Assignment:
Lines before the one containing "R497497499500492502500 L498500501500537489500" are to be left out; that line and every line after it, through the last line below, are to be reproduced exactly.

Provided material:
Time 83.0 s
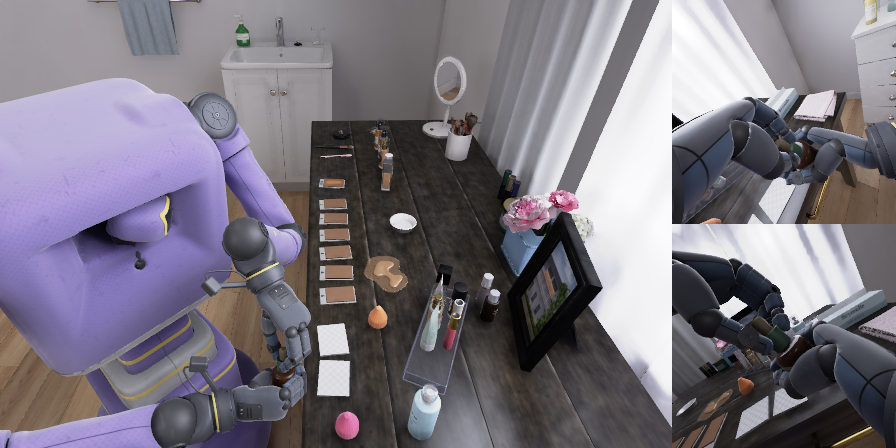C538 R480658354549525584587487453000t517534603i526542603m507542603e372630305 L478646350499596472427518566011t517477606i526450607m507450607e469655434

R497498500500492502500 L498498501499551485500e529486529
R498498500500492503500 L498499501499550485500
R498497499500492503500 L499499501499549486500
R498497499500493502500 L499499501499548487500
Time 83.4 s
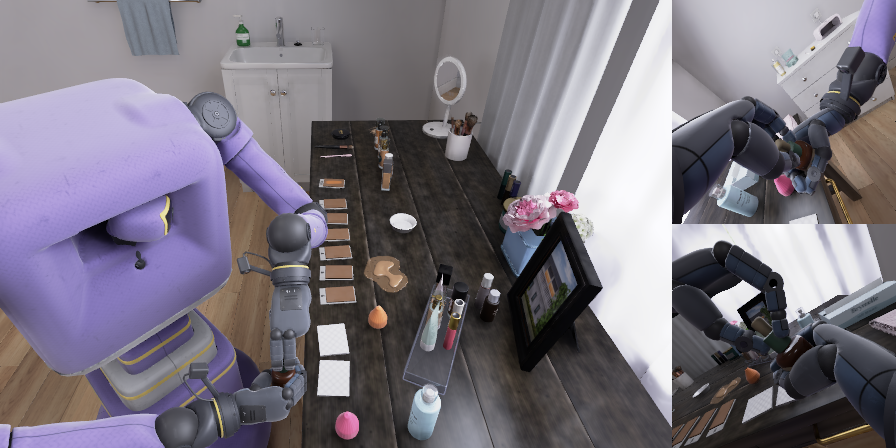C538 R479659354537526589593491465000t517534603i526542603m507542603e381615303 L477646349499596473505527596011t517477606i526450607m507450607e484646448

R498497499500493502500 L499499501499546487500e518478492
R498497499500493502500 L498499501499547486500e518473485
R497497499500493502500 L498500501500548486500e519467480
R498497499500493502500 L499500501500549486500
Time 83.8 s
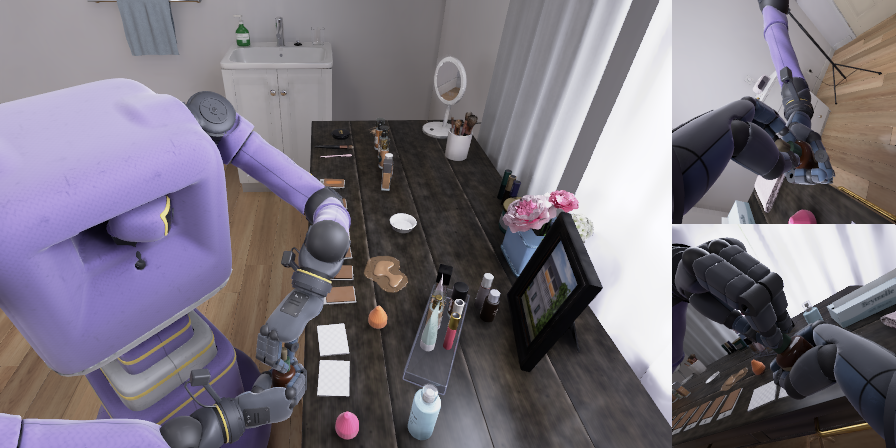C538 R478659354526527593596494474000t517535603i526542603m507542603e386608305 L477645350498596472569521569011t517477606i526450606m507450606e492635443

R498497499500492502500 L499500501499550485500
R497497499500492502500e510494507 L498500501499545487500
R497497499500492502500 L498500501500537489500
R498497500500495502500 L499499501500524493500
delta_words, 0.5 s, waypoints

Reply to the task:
R497497499500492502500 L498500501500537489500
R498497500500495502500 L499499501500524493500
delta_words, 0.5 s, waypoints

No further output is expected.